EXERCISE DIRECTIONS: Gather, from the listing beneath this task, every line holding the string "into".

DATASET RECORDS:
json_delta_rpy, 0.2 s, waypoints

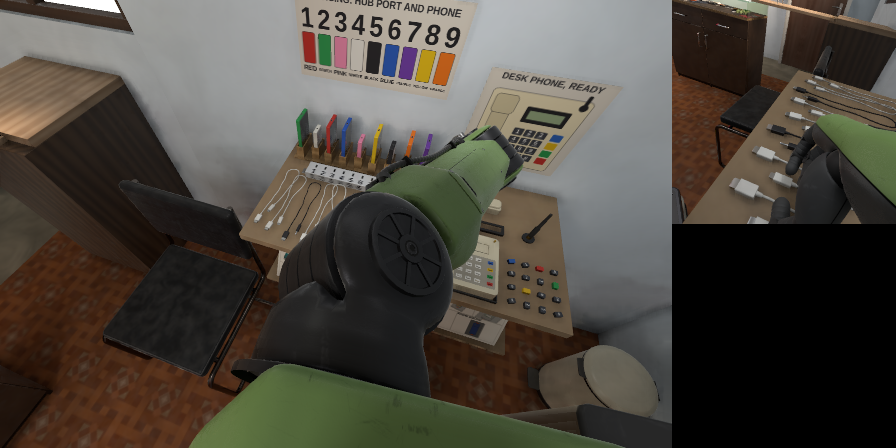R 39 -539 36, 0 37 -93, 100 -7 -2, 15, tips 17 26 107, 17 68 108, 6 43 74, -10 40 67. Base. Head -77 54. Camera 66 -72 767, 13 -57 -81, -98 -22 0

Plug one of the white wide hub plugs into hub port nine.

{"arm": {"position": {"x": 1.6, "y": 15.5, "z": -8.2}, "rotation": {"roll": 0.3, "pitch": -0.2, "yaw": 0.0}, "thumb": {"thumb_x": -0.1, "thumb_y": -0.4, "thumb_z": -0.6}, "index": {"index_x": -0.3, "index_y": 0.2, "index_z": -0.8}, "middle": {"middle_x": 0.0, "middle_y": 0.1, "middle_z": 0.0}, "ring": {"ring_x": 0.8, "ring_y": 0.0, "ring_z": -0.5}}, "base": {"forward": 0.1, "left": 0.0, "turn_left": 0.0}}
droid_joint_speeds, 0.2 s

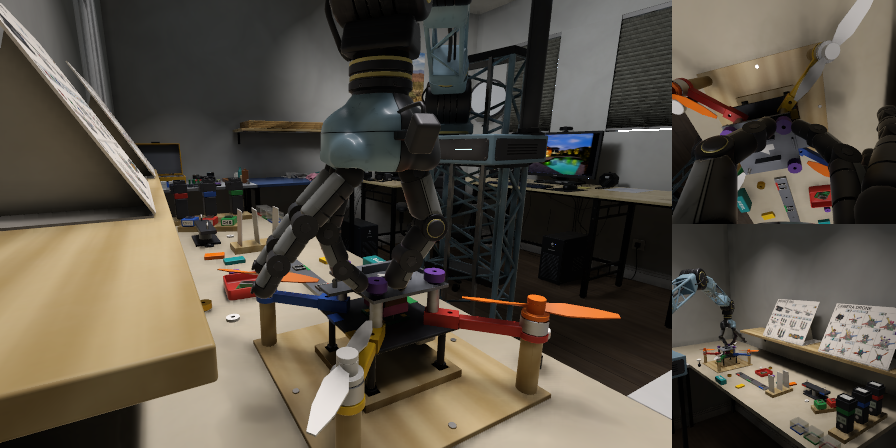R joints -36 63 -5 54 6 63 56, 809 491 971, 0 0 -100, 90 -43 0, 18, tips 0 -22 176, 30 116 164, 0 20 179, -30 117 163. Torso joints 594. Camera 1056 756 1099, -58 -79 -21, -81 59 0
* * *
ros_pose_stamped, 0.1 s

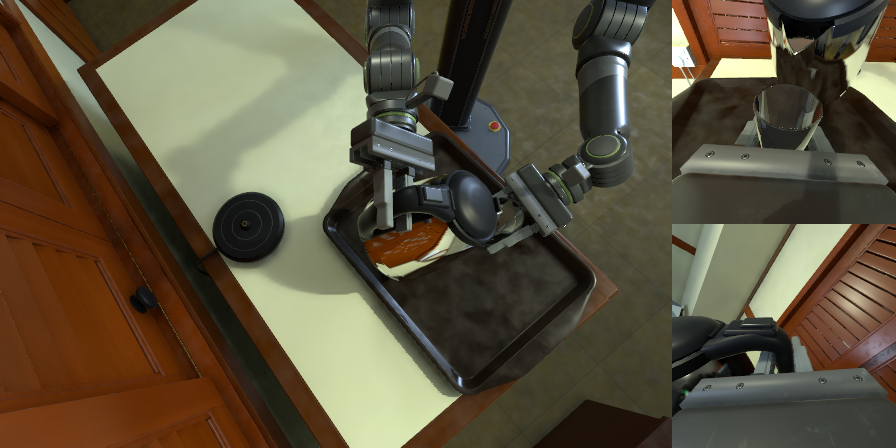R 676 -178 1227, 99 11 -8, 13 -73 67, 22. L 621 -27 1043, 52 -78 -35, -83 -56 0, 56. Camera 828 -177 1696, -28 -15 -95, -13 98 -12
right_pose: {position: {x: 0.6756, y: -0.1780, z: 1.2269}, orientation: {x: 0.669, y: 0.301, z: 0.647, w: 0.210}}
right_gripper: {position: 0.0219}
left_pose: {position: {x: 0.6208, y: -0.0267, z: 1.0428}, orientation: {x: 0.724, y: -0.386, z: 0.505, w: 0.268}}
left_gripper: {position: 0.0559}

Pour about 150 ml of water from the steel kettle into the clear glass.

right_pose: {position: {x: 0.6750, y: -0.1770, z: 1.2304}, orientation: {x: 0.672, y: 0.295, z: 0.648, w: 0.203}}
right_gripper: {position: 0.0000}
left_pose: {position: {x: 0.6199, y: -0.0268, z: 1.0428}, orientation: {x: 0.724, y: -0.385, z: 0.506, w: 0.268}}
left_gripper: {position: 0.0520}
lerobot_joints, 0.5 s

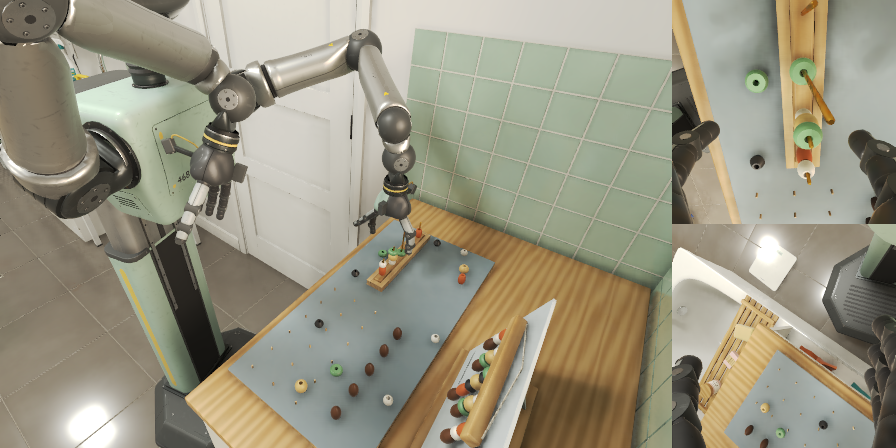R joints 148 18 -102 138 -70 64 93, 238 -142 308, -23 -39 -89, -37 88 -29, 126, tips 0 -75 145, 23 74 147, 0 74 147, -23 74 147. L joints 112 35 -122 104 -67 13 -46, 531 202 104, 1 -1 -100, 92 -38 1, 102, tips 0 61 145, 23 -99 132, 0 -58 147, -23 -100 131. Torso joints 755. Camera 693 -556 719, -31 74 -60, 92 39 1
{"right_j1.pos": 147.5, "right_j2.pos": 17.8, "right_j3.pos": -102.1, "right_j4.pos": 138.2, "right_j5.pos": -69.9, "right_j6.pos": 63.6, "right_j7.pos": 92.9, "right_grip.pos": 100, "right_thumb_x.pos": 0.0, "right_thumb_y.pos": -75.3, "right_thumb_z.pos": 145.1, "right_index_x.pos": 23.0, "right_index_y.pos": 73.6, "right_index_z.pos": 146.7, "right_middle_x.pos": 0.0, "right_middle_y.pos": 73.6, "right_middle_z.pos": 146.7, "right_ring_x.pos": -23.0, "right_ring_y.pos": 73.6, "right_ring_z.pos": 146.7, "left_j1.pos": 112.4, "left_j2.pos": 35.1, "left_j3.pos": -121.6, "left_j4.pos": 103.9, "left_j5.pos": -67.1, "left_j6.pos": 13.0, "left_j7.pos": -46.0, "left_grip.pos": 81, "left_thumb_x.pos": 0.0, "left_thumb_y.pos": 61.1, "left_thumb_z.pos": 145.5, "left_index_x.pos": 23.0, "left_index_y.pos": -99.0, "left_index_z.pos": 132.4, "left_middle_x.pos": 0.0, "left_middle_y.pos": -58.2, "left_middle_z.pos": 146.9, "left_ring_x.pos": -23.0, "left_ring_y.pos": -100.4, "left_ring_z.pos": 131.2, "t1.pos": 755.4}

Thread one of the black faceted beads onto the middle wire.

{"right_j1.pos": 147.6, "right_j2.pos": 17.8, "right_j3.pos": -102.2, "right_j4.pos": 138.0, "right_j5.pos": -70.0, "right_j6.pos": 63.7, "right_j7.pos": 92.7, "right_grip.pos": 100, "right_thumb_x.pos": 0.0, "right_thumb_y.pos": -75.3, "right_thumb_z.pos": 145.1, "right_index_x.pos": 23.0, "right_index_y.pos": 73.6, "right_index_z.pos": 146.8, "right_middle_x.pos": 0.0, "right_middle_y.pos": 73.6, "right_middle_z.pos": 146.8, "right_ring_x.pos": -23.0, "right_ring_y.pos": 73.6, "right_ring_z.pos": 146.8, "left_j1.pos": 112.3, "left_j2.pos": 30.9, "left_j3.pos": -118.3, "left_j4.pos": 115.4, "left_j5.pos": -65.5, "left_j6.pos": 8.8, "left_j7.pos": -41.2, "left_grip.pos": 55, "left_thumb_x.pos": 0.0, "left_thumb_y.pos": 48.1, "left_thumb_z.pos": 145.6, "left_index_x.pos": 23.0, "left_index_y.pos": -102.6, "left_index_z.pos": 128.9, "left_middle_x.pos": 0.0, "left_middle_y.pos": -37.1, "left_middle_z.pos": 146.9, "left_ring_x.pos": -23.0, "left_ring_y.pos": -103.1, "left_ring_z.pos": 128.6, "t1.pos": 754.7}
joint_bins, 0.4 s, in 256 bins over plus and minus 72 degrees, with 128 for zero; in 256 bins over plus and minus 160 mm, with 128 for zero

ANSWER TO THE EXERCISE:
Plug one of the white wide hub plugs into hub port nine.
Pour about 150 ml of water from the steel kettle into the clear glass.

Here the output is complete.